A suggestion was made to use a read/write mmap (as an option), to allow writes to be performed with no syscall overhead. I'm thinking that might be ok as a completely separate version of the library, because a fair bit of the code would need to change to accommodate that update style, and it would push the library over the 32K boundary.
Also this isn't as cool a suggestion as it sounds - it completely gives up MDB's current immunity to corruption, and in fact makes reliability much less stable. When you write through an mmap, you have absolutely no idea when the OS is going to get around to flushing the data back to disk. You have no idea what order the flushes will occur in. You can force the OS's hand, by calling msync on every page you want to flush, in the order you want them flushed, but then you'll just get back to having syscall overhead again, and by calling msync in a particular order, you defeat the underlying filesystem's ability to schedule the writes for optimum seeks.
Currently, by using writev, we can push a lot of data to the OS, and then when we call fdatasync() at the end, the OS schedules those writes as it sees fit. Right now the only ordering dependency MDB has is that all of the data pages must be flushed successfully before flushing the meta page, so we can afford to let the OS schedule all of the data page writes, and then do an explicitly synchronous write of the meta page.
So, with a writable mmap, we're stuck with the choice of either (a) not knowing at all whether our data has been flushed, or (b) being forced to explicitly flush every page ourselves, in a predetermined order which we have no way of knowing whether or not it's optimal for the current disk layout.
It seems to me this can only be a viable mode of operation if you're always going to run asynch and don't care much about transaction durability or DB recoverability. Running in this mode offers absolutely zero crash resistance; the entire DB will almost always be irreparably damaged after a system crash.
Would you run like that, if it offered you the potential of maybe 10x faster write performance? (It could be useful for slapadd -q, certainly.)
Howard Chu wrote:
It seems to me this can only be a viable mode of operation if you're always going to run asynch and don't care much about transaction durability or DB recoverability. Running in this mode offers absolutely zero crash resistance; the entire DB will almost always be irreparably damaged after a system crash.

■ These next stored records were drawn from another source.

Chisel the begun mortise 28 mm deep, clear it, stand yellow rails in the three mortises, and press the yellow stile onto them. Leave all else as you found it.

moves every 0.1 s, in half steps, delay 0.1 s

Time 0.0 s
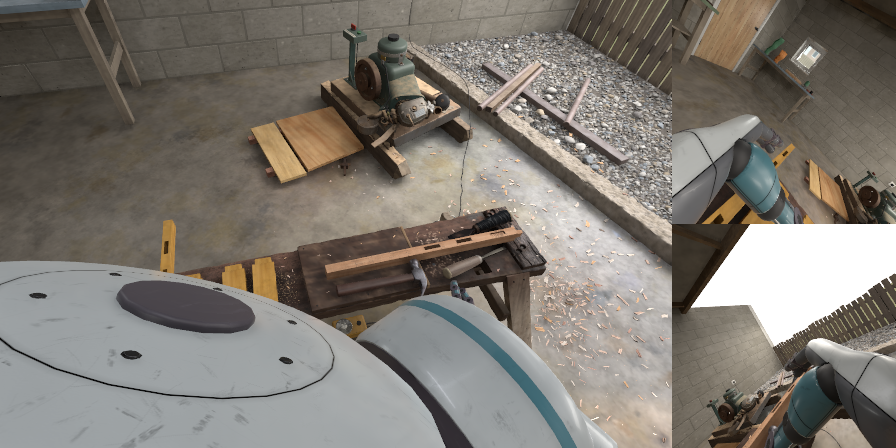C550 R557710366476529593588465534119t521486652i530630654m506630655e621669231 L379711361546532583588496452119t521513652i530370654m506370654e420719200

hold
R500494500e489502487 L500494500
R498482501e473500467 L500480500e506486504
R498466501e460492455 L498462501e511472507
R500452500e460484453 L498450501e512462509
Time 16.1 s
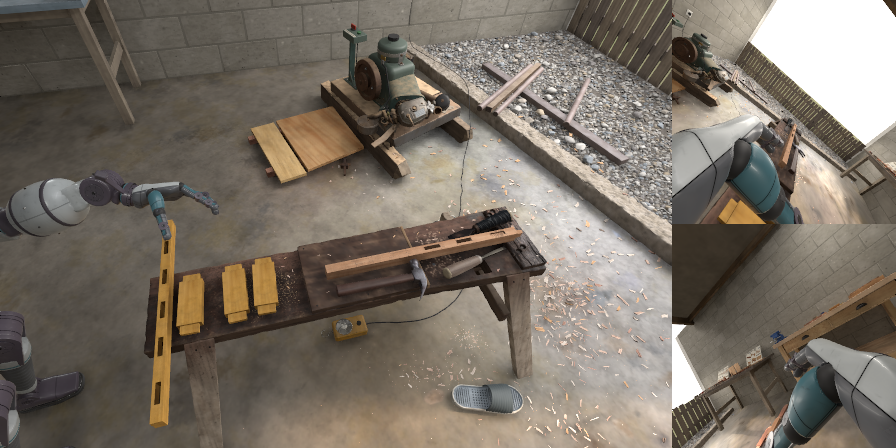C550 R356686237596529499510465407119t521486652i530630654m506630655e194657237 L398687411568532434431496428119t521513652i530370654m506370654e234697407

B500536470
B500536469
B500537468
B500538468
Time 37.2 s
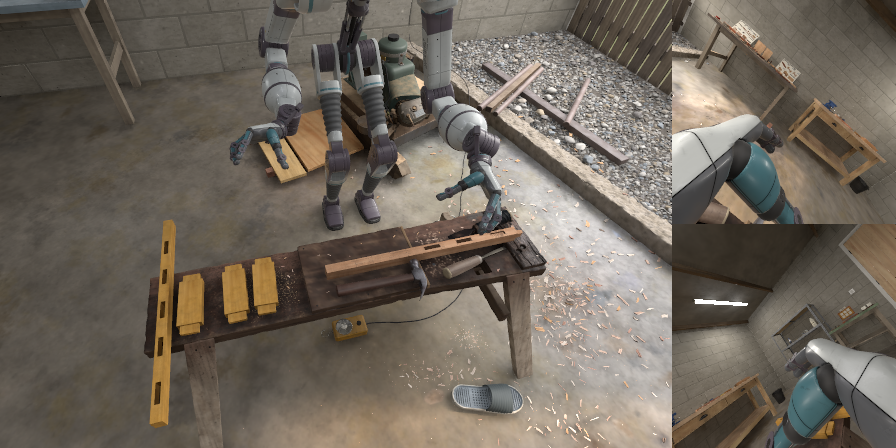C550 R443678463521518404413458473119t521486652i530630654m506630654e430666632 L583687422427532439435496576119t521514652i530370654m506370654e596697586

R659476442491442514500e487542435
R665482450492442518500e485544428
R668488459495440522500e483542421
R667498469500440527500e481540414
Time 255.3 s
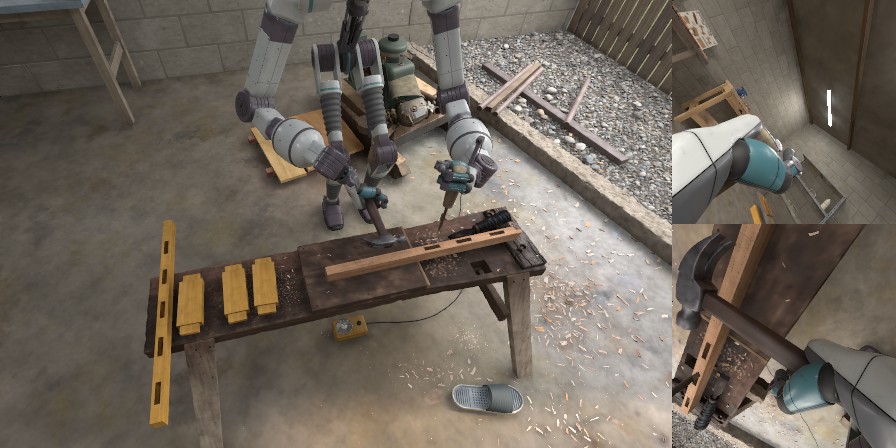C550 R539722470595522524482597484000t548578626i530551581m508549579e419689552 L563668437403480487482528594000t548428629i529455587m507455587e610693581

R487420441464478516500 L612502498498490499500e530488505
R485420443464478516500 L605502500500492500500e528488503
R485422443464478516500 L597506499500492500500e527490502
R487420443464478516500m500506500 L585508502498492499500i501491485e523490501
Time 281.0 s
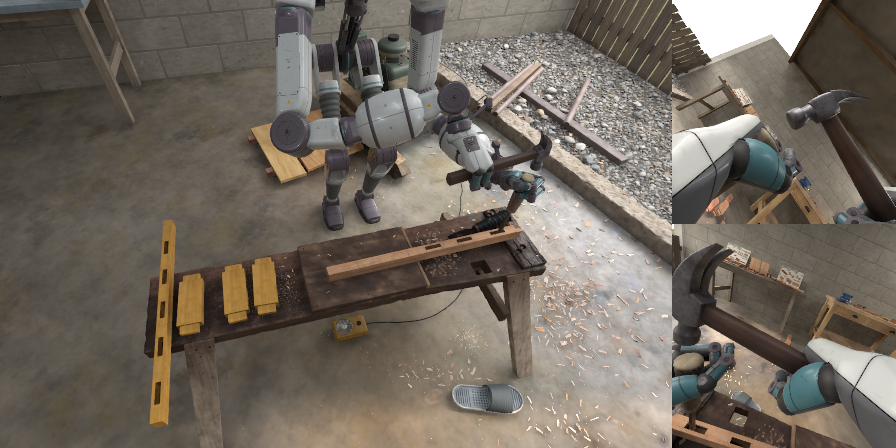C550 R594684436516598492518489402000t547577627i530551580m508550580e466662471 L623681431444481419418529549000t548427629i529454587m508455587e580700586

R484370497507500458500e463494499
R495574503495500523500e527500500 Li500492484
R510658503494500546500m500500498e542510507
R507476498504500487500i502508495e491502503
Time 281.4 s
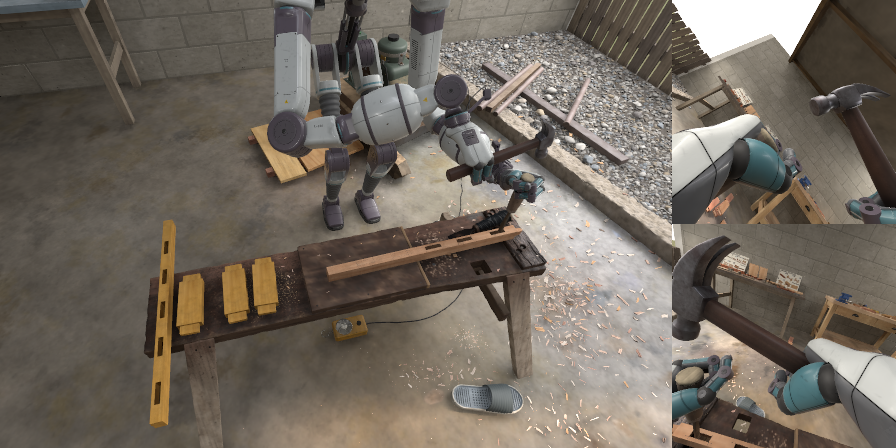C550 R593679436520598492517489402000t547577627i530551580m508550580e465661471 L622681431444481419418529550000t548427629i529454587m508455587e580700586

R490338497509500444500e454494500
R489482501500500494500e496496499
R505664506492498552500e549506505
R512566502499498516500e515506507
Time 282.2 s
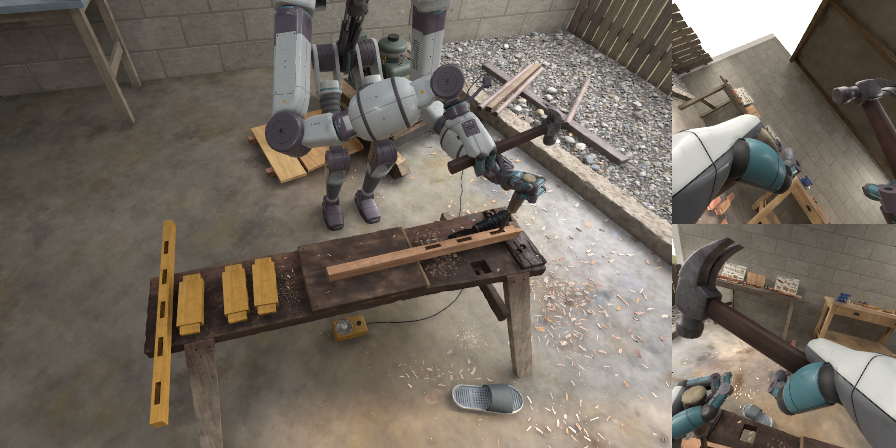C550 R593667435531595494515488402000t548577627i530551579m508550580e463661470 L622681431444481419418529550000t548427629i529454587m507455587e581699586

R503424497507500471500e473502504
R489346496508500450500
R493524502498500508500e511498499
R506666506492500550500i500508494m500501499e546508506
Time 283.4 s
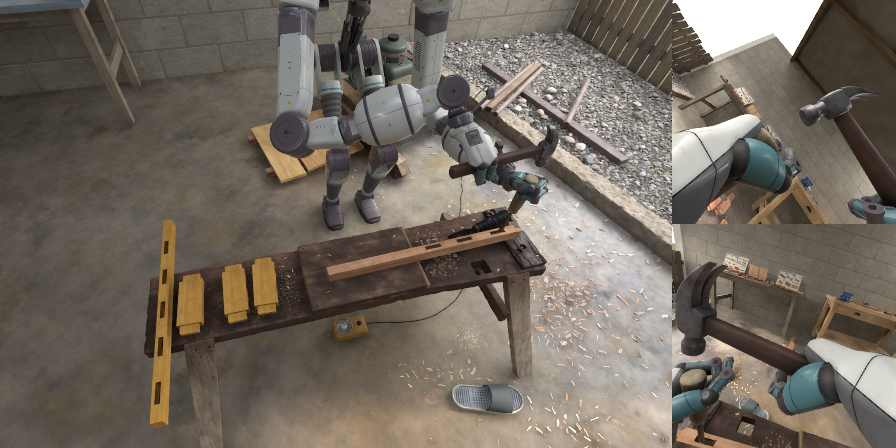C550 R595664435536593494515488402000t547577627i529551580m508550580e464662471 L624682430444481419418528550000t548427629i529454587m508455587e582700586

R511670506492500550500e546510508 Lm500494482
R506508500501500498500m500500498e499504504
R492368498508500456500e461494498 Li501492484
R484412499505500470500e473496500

Would you run like that, if it offered you the potential of maybe 10x faster write performance? (It could be useful for slapadd -q, certainly.)
OK, 10x speedup was far too optimistic. Quickly cobbling the changes together, it looks more like about a 70% speedup.
slapadd -q with 5 million entries took 24m16s as originally reported at LDAPCon last year.
With current mdb.master it takes 22m24s:
real 22m23.984s user 26m1.658s sys 8m17.415s
With the writable mmap and no msyncs it took 13m17s.
real 13m17.225s user 22m15.511s sys 1m12.533s
This code is currently available on the map2 branch of my git repo on ada.openldap.org. I'll clean it up a bit further then push it to mdb.master after some more testing.
Howard Chu wrote:
Howard Chu wrote:
It seems to me this can only be a viable mode of operation if you're always going to run asynch and don't care much about transaction durability or DB recoverability. Running in this mode offers absolutely zero crash resistance; the entire DB will almost always be irreparably damaged after a system crash.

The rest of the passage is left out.